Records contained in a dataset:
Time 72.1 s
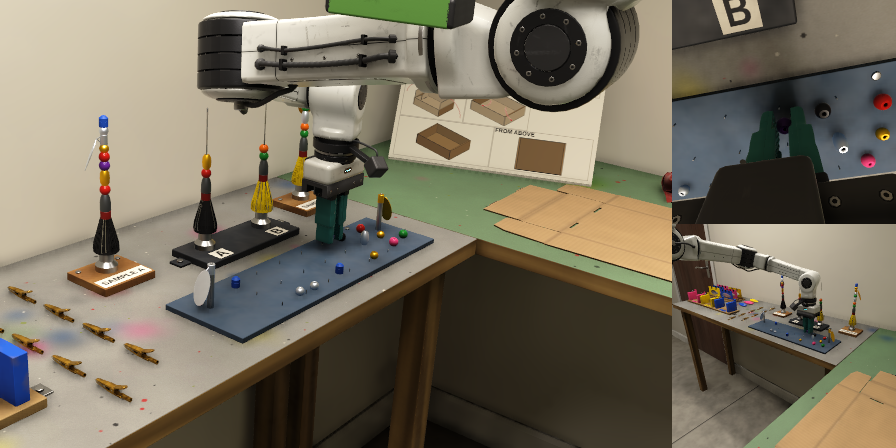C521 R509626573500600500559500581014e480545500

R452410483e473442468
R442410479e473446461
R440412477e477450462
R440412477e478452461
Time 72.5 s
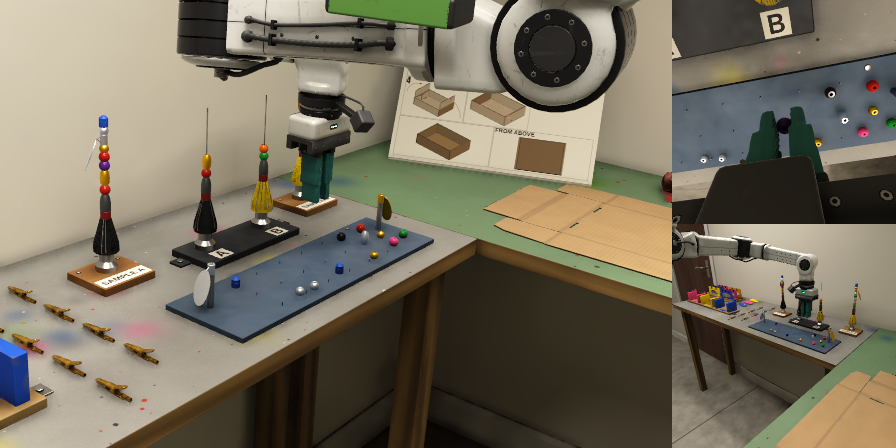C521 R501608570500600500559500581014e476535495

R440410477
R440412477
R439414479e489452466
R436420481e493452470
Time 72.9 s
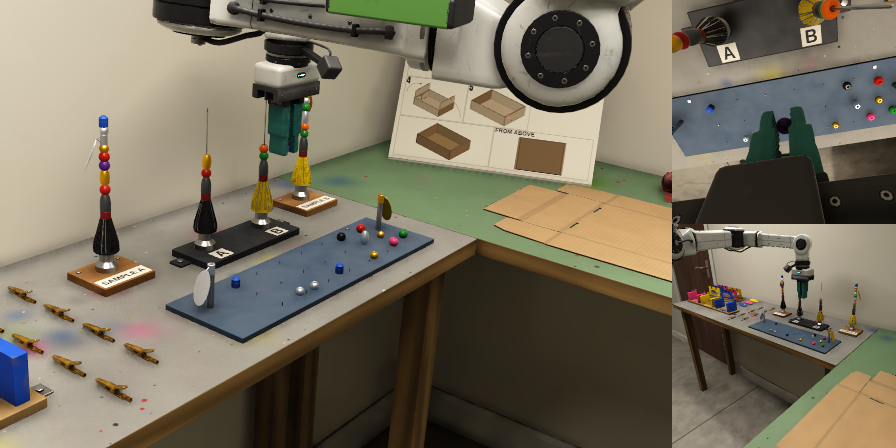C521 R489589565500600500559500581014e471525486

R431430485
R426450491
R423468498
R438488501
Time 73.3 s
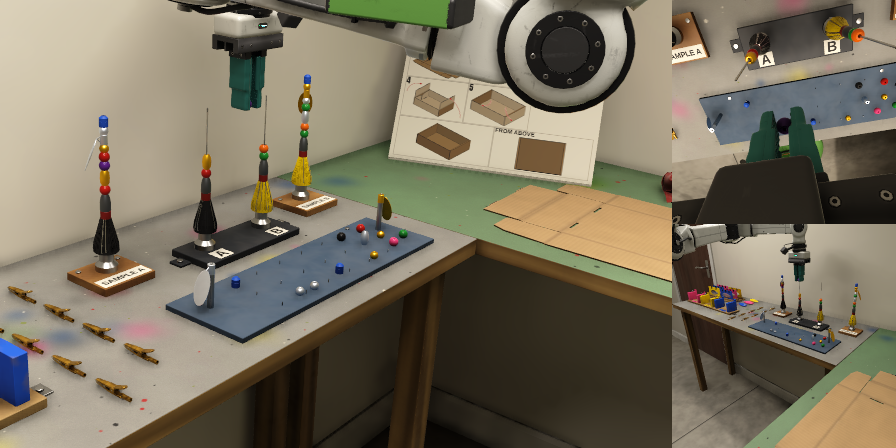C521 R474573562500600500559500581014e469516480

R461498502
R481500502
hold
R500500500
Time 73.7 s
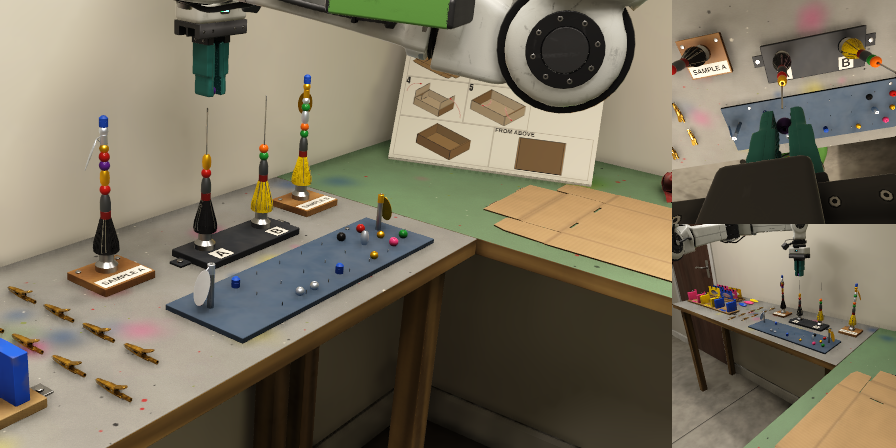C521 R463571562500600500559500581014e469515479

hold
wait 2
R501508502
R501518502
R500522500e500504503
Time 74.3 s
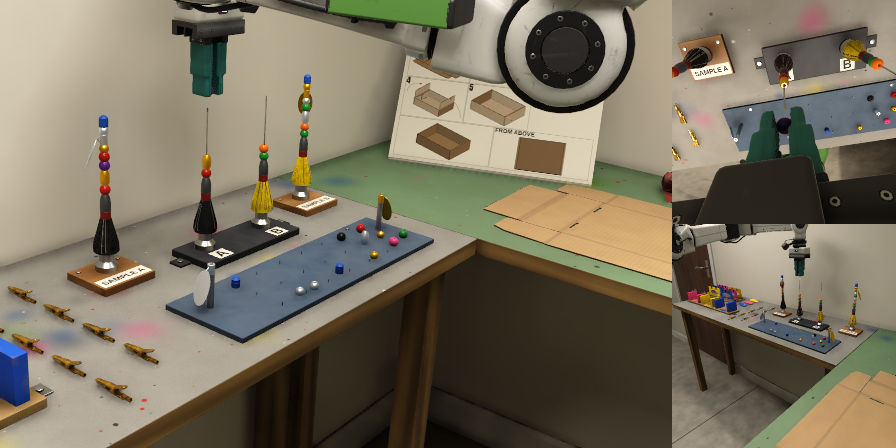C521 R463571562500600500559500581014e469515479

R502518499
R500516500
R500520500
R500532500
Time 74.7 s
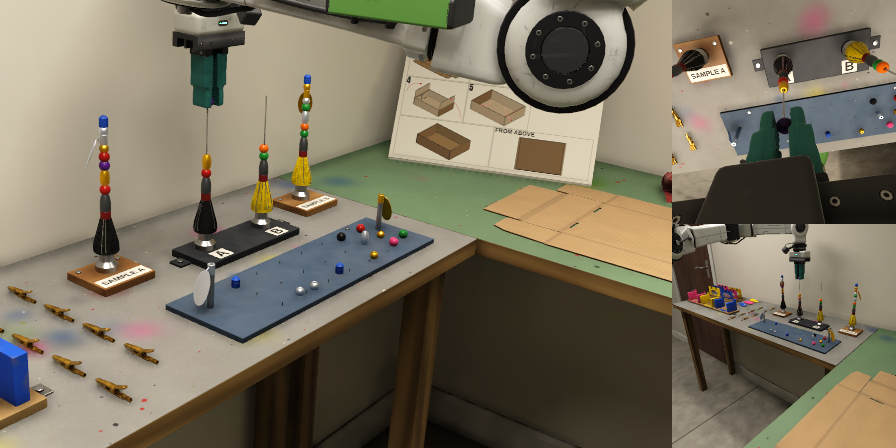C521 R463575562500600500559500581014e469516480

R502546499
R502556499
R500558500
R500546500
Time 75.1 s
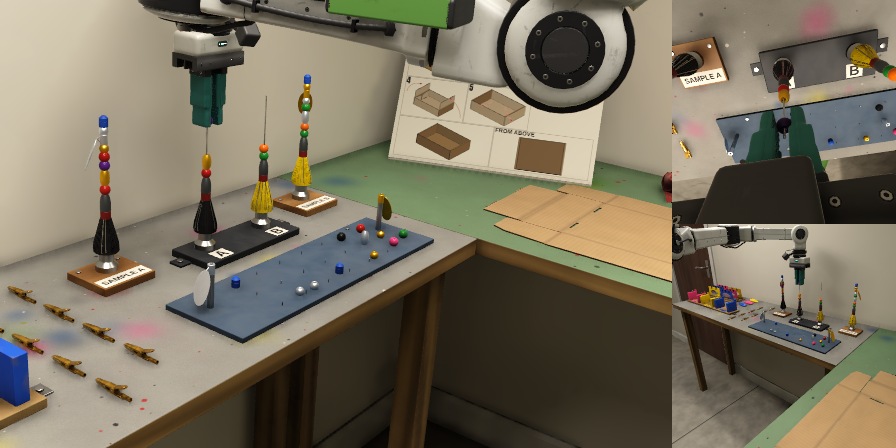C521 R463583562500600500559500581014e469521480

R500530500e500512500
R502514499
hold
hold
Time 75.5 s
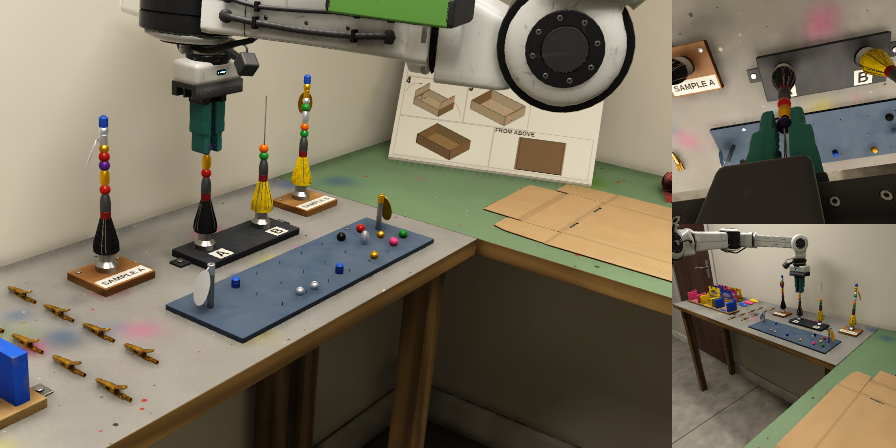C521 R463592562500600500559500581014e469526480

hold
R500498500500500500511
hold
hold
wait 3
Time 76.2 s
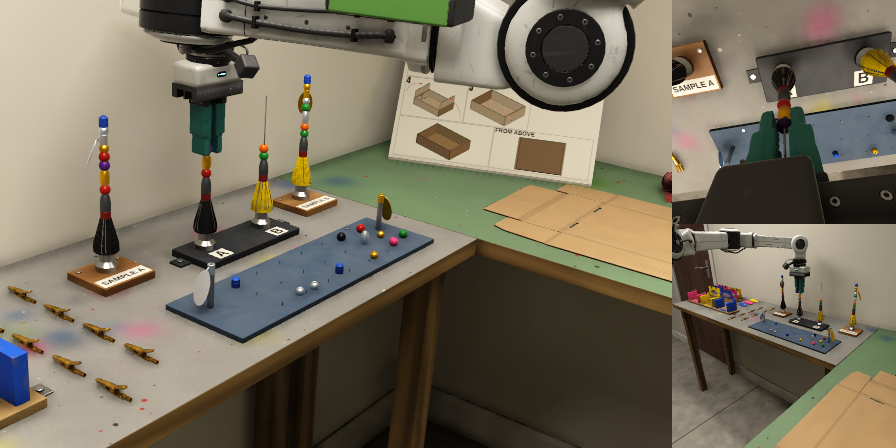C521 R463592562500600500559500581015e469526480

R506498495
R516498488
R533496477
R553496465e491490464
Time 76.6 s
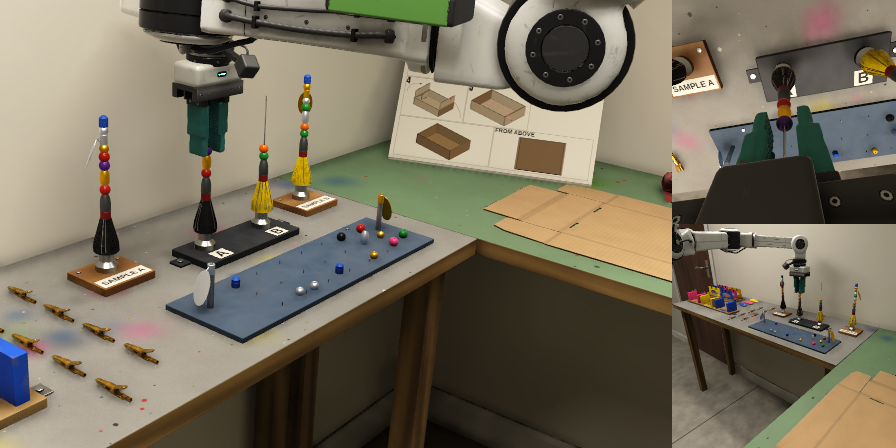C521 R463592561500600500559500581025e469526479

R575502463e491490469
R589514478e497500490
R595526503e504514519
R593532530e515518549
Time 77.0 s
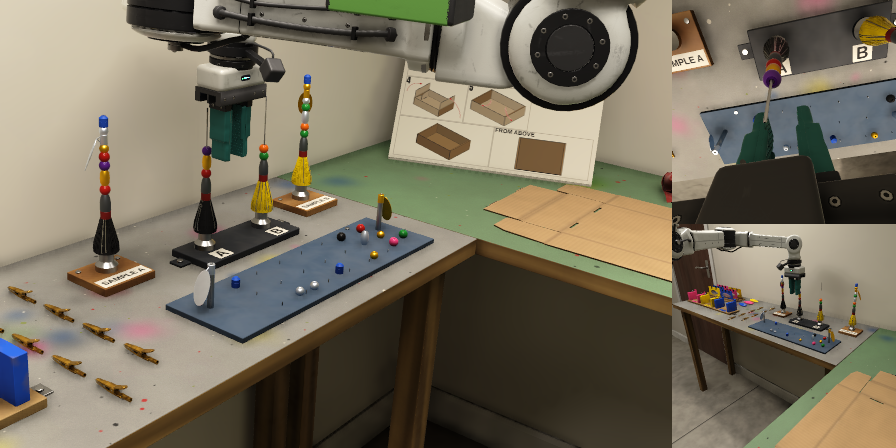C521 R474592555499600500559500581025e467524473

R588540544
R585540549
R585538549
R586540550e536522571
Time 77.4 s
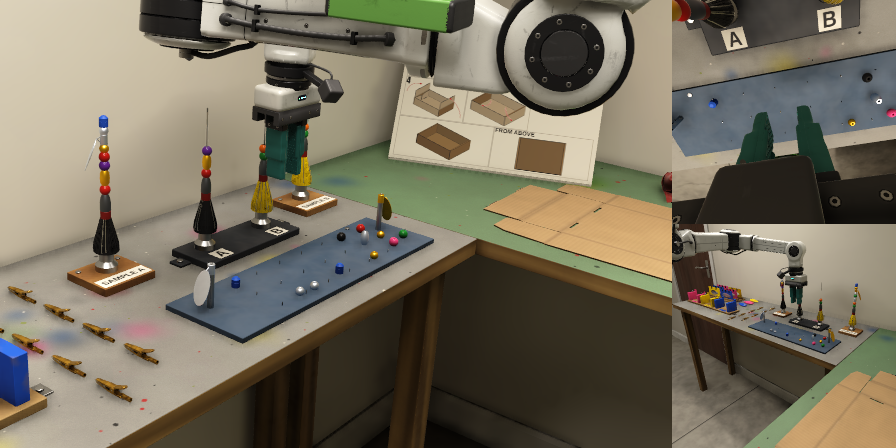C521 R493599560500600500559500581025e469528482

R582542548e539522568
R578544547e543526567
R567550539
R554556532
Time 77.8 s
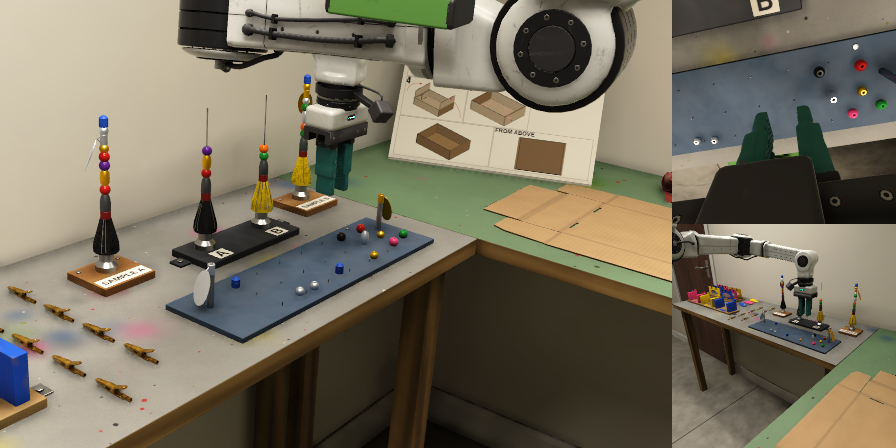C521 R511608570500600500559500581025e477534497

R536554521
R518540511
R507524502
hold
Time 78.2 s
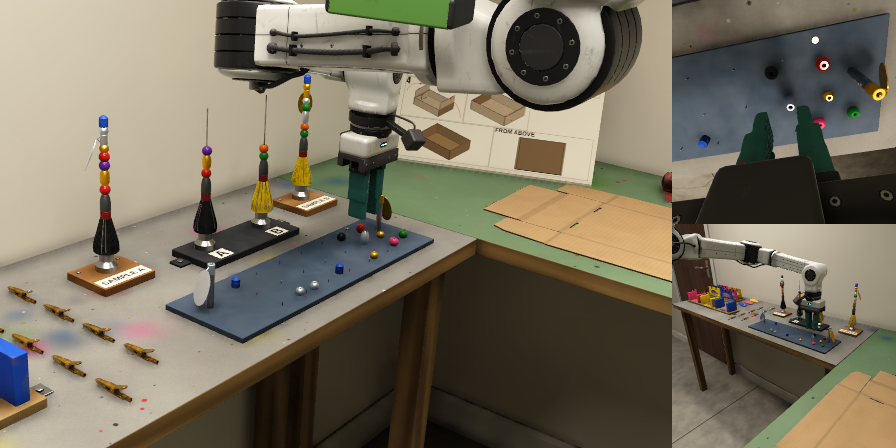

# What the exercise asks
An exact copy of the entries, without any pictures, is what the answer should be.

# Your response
Time 72.1 s
C521 R509626573500600500559500581014e480545500

R452410483e473442468
R442410479e473446461
R440412477e477450462
R440412477e478452461
Time 72.5 s
C521 R501608570500600500559500581014e476535495

R440410477
R440412477
R439414479e489452466
R436420481e493452470
Time 72.9 s
C521 R489589565500600500559500581014e471525486

R431430485
R426450491
R423468498
R438488501
Time 73.3 s
C521 R474573562500600500559500581014e469516480

R461498502
R481500502
hold
R500500500
Time 73.7 s
C521 R463571562500600500559500581014e469515479

hold
wait 2
R501508502
R501518502
R500522500e500504503
Time 74.3 s
C521 R463571562500600500559500581014e469515479

R502518499
R500516500
R500520500
R500532500
Time 74.7 s
C521 R463575562500600500559500581014e469516480

R502546499
R502556499
R500558500
R500546500
Time 75.1 s
C521 R463583562500600500559500581014e469521480

R500530500e500512500
R502514499
hold
hold
Time 75.5 s
C521 R463592562500600500559500581014e469526480

hold
R500498500500500500511
hold
hold
wait 3
Time 76.2 s
C521 R463592562500600500559500581015e469526480

R506498495
R516498488
R533496477
R553496465e491490464
Time 76.6 s
C521 R463592561500600500559500581025e469526479

R575502463e491490469
R589514478e497500490
R595526503e504514519
R593532530e515518549
Time 77.0 s
C521 R474592555499600500559500581025e467524473

R588540544
R585540549
R585538549
R586540550e536522571
Time 77.4 s
C521 R493599560500600500559500581025e469528482

R582542548e539522568
R578544547e543526567
R567550539
R554556532
Time 77.8 s
C521 R511608570500600500559500581025e477534497

R536554521
R518540511
R507524502
hold
Time 78.2 s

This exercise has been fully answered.